Weights & Biases (wandb) Tutorial: Track ML Experiments Like a Pro

You’ve just finished training a model. It achieved 89% accuracy — your best result yet. Two weeks later, you need to reproduce it. You stare at your terminal history trying to remember what hyperparameters you used. You check your notebooks, but there are 47 files named “experiment_final_v2_REAL_final.ipynb”. You have zero idea what learning rate, batch size, or architecture produced that 89%. Your experiments are a black hole where results go to be forgotten forever.

I lived this nightmare for a year before discovering Weights & Biases. Now every experiment is logged, visualized, and reproducible. I can compare 50 runs instantly, see exactly what hyperparameters worked, and share results with teammates effortlessly. W&B transformed my experiment tracking from “hope I wrote it down somewhere” to actual professional engineering. Let me show you how to stop losing track of your experiments.

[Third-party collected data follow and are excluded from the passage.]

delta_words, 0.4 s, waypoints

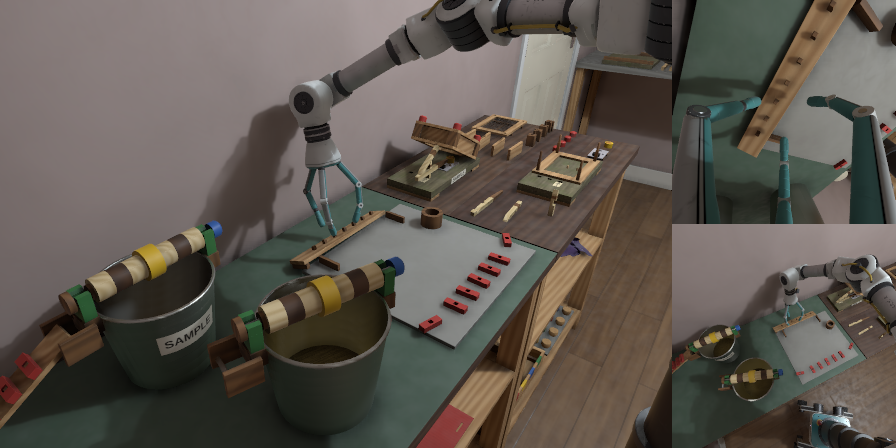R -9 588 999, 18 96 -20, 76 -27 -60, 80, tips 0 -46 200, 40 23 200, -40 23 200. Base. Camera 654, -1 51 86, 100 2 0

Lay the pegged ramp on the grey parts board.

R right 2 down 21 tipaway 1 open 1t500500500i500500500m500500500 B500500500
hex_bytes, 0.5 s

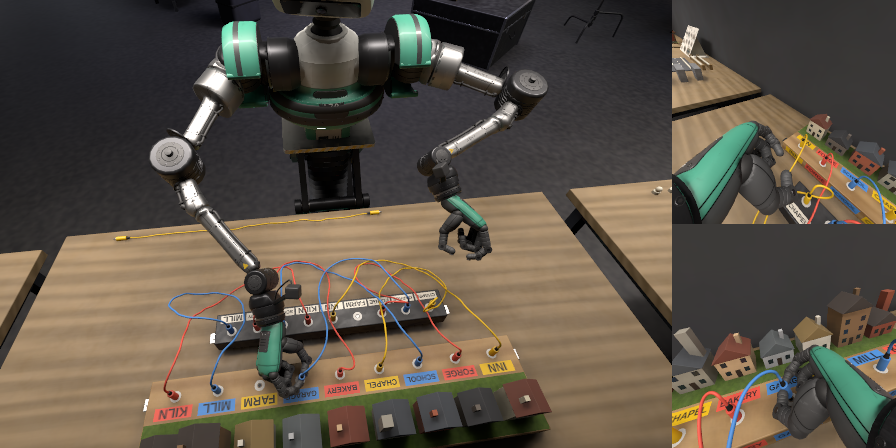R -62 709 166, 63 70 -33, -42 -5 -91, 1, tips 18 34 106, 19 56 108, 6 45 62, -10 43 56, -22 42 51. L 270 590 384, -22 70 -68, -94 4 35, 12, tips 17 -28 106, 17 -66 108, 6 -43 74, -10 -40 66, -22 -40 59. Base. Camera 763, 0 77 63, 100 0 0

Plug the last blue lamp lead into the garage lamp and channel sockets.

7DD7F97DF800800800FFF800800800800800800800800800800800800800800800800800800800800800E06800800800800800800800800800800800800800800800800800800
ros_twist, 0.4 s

What Is Weights & Biases (wandb)

Weights & Biases is an experiment tracking platform for machine learning. It logs metrics, hyperparameters, system stats, model artifacts, and more — automatically visualizing everything in a web dashboard.

What W&B tracks:

Training/validation metrics
Hyperparameters
System metrics (GPU/CPU/memory)
Model checkpoints
Code versions
Dataset versions
Visualizations (images, plots, etc.)

What problems it solves:

“What hyperparameters did I use?”
“Why is this experiment different from last week’s?”
“How do I compare 20 training runs?”
“Can I reproduce this result?”
“How do I share results with my team?”

Think of W&B as git for ML experiments — version control for training runs instead of code.

Installation and Setup (Actually Easy)

Getting started takes 2 minutes:

bash

# Install
pip install wandb

# Login (creates account if needed)
wandb login

The login opens a browser, you authenticate, and you’re done. The free tier is generous (100GB storage, unlimited runs), and honestly sufficient for most individual use.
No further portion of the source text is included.